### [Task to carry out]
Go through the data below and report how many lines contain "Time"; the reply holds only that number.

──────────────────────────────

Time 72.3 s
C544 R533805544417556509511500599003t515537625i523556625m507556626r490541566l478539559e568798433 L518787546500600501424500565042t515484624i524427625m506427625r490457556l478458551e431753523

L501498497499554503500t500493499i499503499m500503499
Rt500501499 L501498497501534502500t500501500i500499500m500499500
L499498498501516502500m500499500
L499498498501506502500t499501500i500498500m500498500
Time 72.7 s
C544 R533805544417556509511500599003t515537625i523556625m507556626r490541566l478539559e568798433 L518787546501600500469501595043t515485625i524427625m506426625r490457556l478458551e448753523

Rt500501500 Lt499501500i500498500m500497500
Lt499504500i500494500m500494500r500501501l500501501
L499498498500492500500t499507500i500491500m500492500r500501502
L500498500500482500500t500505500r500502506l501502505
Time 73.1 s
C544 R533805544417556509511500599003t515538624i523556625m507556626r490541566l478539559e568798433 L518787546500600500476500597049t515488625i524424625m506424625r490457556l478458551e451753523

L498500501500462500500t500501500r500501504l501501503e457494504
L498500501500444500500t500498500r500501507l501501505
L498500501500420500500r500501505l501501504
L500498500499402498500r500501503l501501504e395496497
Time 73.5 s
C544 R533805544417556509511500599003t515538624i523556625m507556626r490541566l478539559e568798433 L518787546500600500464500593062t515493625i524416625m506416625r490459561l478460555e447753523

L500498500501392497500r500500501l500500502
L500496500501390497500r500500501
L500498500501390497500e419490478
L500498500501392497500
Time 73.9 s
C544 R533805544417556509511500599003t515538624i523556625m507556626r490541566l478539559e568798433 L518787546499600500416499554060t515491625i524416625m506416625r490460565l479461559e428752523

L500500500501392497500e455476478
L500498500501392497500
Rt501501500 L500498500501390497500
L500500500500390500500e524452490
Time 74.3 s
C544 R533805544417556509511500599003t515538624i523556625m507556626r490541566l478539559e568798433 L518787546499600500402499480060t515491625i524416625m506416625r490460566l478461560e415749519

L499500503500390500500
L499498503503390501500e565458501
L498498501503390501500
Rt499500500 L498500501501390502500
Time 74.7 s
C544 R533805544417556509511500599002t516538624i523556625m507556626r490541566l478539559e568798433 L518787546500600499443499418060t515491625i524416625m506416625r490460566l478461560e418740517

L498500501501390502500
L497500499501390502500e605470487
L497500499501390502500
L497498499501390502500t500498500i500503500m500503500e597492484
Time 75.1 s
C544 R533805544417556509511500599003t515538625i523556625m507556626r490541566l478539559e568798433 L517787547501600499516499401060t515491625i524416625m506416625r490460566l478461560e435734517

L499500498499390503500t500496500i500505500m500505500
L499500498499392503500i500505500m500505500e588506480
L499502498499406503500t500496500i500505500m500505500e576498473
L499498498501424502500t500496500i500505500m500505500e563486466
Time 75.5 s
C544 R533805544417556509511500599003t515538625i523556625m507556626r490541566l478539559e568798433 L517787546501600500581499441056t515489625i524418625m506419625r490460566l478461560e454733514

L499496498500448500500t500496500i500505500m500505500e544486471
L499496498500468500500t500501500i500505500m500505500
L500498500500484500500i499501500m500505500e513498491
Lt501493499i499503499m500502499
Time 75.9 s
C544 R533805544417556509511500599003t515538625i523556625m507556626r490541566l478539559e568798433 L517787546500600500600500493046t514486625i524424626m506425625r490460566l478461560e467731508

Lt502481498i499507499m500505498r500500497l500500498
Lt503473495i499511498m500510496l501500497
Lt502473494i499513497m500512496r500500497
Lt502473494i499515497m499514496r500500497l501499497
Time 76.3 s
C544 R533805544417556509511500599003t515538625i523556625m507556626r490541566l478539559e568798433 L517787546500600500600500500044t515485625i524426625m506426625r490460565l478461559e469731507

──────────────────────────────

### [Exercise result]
11